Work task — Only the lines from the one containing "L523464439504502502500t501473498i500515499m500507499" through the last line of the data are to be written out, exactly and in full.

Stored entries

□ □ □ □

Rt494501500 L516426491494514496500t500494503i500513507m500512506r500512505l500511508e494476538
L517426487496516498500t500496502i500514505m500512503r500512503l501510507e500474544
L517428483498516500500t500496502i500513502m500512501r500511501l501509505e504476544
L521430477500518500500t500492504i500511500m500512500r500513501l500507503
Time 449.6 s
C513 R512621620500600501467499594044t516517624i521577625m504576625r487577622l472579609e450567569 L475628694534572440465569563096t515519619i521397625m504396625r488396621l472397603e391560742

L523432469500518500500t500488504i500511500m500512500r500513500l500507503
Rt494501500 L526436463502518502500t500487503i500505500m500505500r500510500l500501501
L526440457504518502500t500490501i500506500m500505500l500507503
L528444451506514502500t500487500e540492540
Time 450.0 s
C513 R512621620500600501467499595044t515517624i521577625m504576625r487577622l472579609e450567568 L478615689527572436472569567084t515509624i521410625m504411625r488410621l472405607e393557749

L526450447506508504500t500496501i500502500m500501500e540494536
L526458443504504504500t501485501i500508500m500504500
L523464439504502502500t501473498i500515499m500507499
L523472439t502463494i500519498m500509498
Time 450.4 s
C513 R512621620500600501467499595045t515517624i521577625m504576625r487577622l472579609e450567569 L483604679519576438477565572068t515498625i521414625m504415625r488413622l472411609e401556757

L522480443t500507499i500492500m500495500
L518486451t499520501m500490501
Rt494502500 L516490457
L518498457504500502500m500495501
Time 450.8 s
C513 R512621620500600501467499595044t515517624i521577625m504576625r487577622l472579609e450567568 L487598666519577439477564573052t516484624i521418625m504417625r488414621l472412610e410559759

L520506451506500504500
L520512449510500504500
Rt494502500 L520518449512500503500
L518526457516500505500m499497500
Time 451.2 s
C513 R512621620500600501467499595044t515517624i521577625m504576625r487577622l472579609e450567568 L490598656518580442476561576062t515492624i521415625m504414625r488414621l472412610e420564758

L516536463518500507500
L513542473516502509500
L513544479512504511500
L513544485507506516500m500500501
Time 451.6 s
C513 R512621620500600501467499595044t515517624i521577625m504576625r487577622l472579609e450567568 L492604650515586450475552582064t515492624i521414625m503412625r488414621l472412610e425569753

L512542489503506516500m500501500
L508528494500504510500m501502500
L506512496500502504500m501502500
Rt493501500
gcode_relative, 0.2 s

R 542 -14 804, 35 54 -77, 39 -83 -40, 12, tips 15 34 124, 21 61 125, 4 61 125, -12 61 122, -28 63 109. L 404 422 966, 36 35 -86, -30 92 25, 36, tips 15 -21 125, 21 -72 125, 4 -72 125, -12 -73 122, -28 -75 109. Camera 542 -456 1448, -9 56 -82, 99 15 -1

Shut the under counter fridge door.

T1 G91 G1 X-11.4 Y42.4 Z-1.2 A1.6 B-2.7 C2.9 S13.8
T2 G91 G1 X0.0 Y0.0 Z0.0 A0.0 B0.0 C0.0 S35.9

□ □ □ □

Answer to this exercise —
L523464439504502502500t501473498i500515499m500507499
L523472439t502463494i500519498m500509498
Time 450.4 s
C513 R512621620500600501467499595045t515517624i521577625m504576625r487577622l472579609e450567569 L483604679519576438477565572068t515498625i521414625m504415625r488413622l472411609e401556757

L522480443t500507499i500492500m500495500
L518486451t499520501m500490501
Rt494502500 L516490457
L518498457504500502500m500495501
Time 450.8 s
C513 R512621620500600501467499595044t515517624i521577625m504576625r487577622l472579609e450567568 L487598666519577439477564573052t516484624i521418625m504417625r488414621l472412610e410559759

L520506451506500504500
L520512449510500504500
Rt494502500 L520518449512500503500
L518526457516500505500m499497500
Time 451.2 s
C513 R512621620500600501467499595044t515517624i521577625m504576625r487577622l472579609e450567568 L490598656518580442476561576062t515492624i521415625m504414625r488414621l472412610e420564758

L516536463518500507500
L513542473516502509500
L513544479512504511500
L513544485507506516500m500500501
Time 451.6 s
C513 R512621620500600501467499595044t515517624i521577625m504576625r487577622l472579609e450567568 L492604650515586450475552582064t515492624i521414625m503412625r488414621l472412610e425569753

L512542489503506516500m500501500
L508528494500504510500m501502500
L506512496500502504500m501502500
Rt493501500
gcode_relative, 0.2 s

R 542 -14 804, 35 54 -77, 39 -83 -40, 12, tips 15 34 124, 21 61 125, 4 61 125, -12 61 122, -28 63 109. L 404 422 966, 36 35 -86, -30 92 25, 36, tips 15 -21 125, 21 -72 125, 4 -72 125, -12 -73 122, -28 -75 109. Camera 542 -456 1448, -9 56 -82, 99 15 -1

Shut the under counter fridge door.

T1 G91 G1 X-11.4 Y42.4 Z-1.2 A1.6 B-2.7 C2.9 S13.8
T2 G91 G1 X0.0 Y0.0 Z0.0 A0.0 B0.0 C0.0 S35.9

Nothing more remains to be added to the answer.